Au levé du matin, elle est là. La petite flamme encore lumineuse d'amour pour elle. C'est de la folie. Elle pourrait au moins s'éteindre, merde. Au moins, je pourrais fuir à toute jambe. Rien je reste là, affectueux de nouveau et aimant de tout mon coeur.
Mais la vie ne s'arrête pas là, elle assène coup sur coup, durant la journée jusqu'à ce que ma tête entre dans mes épaules. Oulallaa je suis pas beau à voir ce soir.
Je ne connaissais pas la jalousie. Elle vient de faire son entrée par la grande porte, en fanfare et triomphe dès son arrivé. Elle a rasé en un seul de ses souffles toutes mes armées, le bon sens balayé, le discernement soufflé, la sagesse n'est même pas venue s'interposée. Il n'y avait qu'un réflexe d'auto-contrôle, de répression. Heureusement qu'il était là.
C'est que toute conscience disparait par moment. Il ne reste que le hurlement, une longue agonie s'en suit. J'ai bien cru ne pas survivre. Je ne savais pas quoi faire. Je ne sais toujours pas. J'étais terrifié, je le suis toujours.

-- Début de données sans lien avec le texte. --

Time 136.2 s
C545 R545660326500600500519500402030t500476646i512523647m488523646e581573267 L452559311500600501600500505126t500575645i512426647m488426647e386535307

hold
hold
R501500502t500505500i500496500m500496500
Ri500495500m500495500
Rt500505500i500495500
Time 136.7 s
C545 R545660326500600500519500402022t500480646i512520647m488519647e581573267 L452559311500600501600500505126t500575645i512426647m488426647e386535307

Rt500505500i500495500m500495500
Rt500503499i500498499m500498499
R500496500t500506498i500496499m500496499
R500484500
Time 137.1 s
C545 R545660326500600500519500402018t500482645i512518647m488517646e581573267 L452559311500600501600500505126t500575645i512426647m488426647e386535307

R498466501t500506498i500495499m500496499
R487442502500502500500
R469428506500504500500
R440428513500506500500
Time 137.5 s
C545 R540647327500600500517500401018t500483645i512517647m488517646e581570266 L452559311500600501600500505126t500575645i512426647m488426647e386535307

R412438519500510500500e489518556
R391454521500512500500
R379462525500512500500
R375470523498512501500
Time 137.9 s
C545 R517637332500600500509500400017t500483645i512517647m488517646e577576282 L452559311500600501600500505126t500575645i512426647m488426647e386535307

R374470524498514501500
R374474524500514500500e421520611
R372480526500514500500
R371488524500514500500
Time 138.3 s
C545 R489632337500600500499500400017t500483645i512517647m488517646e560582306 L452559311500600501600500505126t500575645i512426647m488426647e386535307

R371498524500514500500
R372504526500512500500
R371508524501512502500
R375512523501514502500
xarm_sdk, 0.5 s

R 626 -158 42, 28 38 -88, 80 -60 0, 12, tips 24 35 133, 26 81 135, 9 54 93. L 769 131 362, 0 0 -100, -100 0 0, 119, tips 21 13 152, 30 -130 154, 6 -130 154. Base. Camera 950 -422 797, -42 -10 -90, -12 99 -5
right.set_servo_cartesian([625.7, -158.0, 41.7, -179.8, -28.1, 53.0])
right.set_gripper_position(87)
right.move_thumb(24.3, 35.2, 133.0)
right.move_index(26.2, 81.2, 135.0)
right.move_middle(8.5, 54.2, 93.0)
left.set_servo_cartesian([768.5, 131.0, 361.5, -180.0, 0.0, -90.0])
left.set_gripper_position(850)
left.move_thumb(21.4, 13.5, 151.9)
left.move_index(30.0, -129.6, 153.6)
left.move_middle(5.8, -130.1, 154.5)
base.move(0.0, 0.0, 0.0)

Je me sens traumatisé, mon corps est anesthésié. Comme si je m'étais fait rouer de coup de pied toute la nuit. Ce soir, les douleurs sortent les unes après les autres. Le bas du dos puis les jambes, la nuque commence à tirer.
Je vois clairement ce que l'on appelle "crime passionnelle". Cela peut arriver à tout moment. Pourtant jamais je n'avais approché même de loin cet état. Je me croyais à l'abris, oulalalala, non.
Je ressens de la honte et de la culpabilité. Beaucoup de peur et d'impuissance. Les rats ont déjà quitté le navire.
Aucune leçon a tirer pour le moment.
C'est juste le moment de pleurer.
Je remercie le ciel de n'avoir fait de mal à personne.
Je te remercie de m'avoir épargné des funestes conséquences qu'aurait pu générer ma souffrance.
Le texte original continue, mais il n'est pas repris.